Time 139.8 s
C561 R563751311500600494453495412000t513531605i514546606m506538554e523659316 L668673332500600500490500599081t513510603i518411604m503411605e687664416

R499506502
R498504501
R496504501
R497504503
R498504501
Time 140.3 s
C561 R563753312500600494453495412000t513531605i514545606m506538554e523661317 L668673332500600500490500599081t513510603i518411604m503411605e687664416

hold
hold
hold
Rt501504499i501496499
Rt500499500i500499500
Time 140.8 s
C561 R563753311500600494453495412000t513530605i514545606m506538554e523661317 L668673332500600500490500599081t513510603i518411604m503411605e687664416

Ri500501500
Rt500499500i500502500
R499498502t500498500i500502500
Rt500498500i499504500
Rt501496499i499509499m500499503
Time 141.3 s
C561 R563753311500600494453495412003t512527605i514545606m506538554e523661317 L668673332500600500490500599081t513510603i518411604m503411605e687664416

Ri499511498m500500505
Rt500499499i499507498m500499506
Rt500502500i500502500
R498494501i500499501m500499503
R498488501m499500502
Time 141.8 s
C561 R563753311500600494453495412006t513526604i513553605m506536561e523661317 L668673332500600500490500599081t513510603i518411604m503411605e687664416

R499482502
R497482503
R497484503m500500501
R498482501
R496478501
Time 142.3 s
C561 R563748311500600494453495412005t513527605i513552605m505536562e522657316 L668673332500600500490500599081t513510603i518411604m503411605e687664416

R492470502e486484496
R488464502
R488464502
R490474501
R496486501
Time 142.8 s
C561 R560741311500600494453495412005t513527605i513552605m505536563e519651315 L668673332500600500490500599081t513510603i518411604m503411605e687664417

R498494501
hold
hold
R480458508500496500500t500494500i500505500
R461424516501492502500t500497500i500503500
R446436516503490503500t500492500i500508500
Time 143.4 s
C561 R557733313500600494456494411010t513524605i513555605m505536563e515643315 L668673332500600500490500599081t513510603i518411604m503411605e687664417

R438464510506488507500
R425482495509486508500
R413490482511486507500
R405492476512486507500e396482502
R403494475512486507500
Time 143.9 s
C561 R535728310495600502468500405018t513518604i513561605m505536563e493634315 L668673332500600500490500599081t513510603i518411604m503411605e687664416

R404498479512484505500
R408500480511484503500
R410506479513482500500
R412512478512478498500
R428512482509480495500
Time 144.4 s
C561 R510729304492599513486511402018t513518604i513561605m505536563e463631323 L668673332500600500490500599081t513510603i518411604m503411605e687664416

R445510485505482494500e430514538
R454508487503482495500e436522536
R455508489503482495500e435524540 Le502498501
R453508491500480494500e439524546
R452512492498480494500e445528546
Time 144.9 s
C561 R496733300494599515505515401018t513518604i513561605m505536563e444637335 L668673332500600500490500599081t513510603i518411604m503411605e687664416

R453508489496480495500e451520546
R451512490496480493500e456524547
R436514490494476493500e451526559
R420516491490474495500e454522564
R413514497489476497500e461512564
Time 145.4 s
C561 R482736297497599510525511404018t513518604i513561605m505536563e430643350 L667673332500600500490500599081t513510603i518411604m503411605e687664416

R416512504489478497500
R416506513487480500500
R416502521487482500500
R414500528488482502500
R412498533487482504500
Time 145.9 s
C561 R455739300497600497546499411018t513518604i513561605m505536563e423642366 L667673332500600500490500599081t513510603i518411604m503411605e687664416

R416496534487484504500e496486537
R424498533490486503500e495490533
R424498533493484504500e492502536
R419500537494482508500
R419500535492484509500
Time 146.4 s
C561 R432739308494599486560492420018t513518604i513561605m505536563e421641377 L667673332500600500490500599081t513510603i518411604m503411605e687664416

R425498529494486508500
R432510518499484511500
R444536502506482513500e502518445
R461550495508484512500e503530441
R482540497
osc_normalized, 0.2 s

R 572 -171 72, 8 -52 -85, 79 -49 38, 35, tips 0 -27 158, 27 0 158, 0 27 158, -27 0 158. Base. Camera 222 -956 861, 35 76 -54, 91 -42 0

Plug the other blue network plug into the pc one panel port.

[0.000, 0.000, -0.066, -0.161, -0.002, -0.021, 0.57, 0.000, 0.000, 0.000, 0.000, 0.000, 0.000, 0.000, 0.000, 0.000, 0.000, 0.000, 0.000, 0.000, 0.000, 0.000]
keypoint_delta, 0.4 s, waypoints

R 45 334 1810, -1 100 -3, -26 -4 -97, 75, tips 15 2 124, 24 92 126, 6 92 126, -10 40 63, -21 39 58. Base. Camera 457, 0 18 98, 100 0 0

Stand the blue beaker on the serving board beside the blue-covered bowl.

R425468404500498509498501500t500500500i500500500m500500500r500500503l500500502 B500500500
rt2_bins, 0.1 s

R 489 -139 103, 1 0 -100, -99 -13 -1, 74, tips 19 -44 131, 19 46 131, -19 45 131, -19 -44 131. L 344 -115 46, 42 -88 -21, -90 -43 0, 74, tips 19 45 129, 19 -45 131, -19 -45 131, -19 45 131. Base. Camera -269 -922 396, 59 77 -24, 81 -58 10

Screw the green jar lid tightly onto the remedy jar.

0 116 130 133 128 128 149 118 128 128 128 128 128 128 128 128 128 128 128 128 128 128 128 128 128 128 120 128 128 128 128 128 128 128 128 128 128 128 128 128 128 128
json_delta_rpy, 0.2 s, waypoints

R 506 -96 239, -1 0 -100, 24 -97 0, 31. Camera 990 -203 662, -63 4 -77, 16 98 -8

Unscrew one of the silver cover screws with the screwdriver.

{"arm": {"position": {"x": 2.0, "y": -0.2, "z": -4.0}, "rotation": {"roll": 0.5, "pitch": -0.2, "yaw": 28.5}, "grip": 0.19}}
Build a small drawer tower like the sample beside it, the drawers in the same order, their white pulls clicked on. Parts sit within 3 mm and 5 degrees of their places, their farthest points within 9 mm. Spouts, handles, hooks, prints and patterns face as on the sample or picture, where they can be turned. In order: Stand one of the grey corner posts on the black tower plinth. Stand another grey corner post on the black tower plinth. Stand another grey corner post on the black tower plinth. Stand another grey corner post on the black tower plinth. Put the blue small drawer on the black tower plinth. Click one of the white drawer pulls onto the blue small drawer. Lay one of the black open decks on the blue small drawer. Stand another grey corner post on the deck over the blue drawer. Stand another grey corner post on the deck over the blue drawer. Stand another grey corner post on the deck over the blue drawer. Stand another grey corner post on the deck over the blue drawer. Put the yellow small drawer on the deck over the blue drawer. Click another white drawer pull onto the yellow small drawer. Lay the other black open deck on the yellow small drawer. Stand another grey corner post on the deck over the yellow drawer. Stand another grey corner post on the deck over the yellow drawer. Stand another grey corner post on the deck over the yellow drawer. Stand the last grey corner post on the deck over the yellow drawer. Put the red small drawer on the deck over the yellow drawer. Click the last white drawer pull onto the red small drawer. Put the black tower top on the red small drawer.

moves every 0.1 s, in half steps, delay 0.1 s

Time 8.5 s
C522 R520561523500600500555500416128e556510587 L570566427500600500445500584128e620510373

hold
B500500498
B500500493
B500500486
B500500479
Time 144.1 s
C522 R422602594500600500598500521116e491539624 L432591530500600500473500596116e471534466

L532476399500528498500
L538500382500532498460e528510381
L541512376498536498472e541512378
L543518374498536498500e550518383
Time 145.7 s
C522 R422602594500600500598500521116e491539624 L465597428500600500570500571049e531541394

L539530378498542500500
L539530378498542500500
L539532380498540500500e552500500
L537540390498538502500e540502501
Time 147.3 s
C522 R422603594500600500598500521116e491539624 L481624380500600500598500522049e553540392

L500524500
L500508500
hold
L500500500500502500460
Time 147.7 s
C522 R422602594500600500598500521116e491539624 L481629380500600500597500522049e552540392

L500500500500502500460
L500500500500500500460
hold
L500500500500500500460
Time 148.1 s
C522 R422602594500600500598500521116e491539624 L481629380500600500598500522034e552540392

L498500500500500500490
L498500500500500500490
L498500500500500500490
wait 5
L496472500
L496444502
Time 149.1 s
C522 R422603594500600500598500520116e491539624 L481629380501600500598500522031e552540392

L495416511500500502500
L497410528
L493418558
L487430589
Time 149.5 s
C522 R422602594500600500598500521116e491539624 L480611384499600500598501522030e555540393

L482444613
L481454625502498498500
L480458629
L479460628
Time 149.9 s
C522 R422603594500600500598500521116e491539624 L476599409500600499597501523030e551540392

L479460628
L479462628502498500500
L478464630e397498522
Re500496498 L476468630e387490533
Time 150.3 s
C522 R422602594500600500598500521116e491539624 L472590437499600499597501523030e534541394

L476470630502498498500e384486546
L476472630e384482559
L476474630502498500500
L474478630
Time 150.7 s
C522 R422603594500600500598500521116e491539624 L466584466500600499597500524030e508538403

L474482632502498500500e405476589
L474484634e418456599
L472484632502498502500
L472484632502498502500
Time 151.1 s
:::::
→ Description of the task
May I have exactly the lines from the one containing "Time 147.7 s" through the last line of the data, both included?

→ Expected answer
Time 147.7 s
C522 R422602594500600500598500521116e491539624 L481629380500600500597500522049e552540392

L500500500500502500460
L500500500500500500460
hold
L500500500500500500460
Time 148.1 s
C522 R422602594500600500598500521116e491539624 L481629380500600500598500522034e552540392

L498500500500500500490
L498500500500500500490
L498500500500500500490
wait 5
L496472500
L496444502
Time 149.1 s
C522 R422603594500600500598500520116e491539624 L481629380501600500598500522031e552540392

L495416511500500502500
L497410528
L493418558
L487430589
Time 149.5 s
C522 R422602594500600500598500521116e491539624 L480611384499600500598501522030e555540393

L482444613
L481454625502498498500
L480458629
L479460628
Time 149.9 s
C522 R422603594500600500598500521116e491539624 L476599409500600499597501523030e551540392

L479460628
L479462628502498500500
L478464630e397498522
Re500496498 L476468630e387490533
Time 150.3 s
C522 R422602594500600500598500521116e491539624 L472590437499600499597501523030e534541394

L476470630502498498500e384486546
L476472630e384482559
L476474630502498500500
L474478630
Time 150.7 s
C522 R422603594500600500598500521116e491539624 L466584466500600499597500524030e508538403

L474482632502498500500e405476589
L474484634e418456599
L472484632502498502500
L472484632502498502500
Time 151.1 s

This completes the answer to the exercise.